Toute personne qui écrit ou dispense des soins doit être identifiable.
Quelles informations sont recueillies dans le dossier du patient ?
Les informations nécessaires pour dispenser les soins : transmissions ciblées et
diagramme de soins, résultats de laboratoire, feuille de diététique, etc.
Les prescriptions médicales.
Les informations à caractère administratif, social et éducatif.
Aucune information à caractère subjectif ou en forme de jugement du patient ne
peut figurer sur le dossier de soins. Les informations doivent être pertinentes,
nécessaires et non excessives, horodatées et signées.
LE DOSSIER DE SOINS DU PATIENT REGROUPE :
LE DOSSIER MEDICAL ET LE DOSSIER DE SOINS INFIRMIERS
Avantages :
Regroupe toutes les informations relatives au patient.
Facile d’utilisation.
Accessible à tous.
Permet la traçabilité des informations.
Tous les acteurs de soins y transcrivent leurs données (transmissions répétitives, transmissions ciblées, données médicales, etc.)

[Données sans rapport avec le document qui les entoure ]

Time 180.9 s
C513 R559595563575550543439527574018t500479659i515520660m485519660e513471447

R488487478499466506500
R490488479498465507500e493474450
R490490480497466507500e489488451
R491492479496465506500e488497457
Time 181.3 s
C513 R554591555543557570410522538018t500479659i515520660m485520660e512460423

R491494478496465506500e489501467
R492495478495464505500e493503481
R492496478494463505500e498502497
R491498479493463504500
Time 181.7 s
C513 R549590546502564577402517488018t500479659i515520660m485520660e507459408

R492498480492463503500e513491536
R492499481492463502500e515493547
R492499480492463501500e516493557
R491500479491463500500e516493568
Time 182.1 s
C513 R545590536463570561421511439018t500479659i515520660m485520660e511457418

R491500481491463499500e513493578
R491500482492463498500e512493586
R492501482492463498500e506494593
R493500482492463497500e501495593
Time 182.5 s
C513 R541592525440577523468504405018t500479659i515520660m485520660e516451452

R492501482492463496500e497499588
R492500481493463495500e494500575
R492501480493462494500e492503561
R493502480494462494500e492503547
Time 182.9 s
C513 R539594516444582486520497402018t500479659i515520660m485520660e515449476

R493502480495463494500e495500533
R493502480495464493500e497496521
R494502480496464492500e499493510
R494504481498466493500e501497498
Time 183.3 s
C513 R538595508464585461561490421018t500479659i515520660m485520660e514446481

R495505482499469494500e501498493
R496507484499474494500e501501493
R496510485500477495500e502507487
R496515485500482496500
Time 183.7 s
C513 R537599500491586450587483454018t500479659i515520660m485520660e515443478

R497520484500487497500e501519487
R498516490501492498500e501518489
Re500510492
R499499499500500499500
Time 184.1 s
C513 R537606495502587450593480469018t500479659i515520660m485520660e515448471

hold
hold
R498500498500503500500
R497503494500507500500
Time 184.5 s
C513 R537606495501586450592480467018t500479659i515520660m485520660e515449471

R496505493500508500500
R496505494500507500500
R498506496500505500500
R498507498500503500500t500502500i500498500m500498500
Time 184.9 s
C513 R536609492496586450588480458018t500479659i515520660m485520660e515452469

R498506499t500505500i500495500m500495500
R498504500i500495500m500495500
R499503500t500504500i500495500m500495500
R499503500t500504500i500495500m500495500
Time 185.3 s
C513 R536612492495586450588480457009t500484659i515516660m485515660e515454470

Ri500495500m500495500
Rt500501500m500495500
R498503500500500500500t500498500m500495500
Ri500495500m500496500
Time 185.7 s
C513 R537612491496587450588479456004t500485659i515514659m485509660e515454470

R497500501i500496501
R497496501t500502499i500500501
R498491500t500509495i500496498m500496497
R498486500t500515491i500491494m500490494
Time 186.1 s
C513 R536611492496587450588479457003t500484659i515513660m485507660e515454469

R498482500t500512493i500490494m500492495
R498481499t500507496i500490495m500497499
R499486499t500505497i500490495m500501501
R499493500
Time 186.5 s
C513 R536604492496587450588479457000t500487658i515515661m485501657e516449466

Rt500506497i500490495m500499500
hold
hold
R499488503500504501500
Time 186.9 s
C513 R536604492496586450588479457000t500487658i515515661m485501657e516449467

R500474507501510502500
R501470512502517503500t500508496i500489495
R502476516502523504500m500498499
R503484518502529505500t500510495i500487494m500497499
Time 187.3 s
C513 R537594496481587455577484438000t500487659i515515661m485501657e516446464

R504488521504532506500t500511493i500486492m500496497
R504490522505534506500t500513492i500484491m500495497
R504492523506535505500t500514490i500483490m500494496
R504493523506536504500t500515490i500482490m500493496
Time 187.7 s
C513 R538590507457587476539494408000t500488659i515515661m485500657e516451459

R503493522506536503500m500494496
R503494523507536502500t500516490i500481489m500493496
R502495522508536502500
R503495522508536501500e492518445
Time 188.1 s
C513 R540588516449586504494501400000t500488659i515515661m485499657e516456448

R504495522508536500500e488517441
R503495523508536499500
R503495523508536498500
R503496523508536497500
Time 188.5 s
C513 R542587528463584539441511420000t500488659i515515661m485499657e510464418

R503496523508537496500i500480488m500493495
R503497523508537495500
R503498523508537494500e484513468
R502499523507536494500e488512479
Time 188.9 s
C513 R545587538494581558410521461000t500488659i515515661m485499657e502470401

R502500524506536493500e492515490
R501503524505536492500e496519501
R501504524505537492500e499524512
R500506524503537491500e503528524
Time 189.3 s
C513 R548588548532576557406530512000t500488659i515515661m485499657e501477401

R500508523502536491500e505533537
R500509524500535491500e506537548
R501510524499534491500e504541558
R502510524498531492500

Attention, ce qui n’a pas été écrit est censé ne pas avoir été fait
Inconvénients :
Pas accessible tout le temps.
relecture parfois difficile.
précision du vocabulaire parfois manquante.
LA FEUILLE DE TEMPERATURE (de moins en oins utilisé recours au logiciel de soins se généralise)
Données évolutives accessibles rapidement.
Vision globale et rapide pour faire les liens entre les différentes données.
Eléments de surveillance horaire ou journalière.
Outil visuel.
Inconvénients :
Pas de respect du secret professionnel si elle reste dans la chambre.
Parfois illisible (couleurs, quantité de données, etc.)
Feuille volante qui peut être perdue.
Accessible et donc falsifiable.
Conseils :
Ecrire lisiblement, respecter les codes couleurs.
Ecrire rapidement les données recueillies.
Placer cette feuille dans le dossier de soins du patient.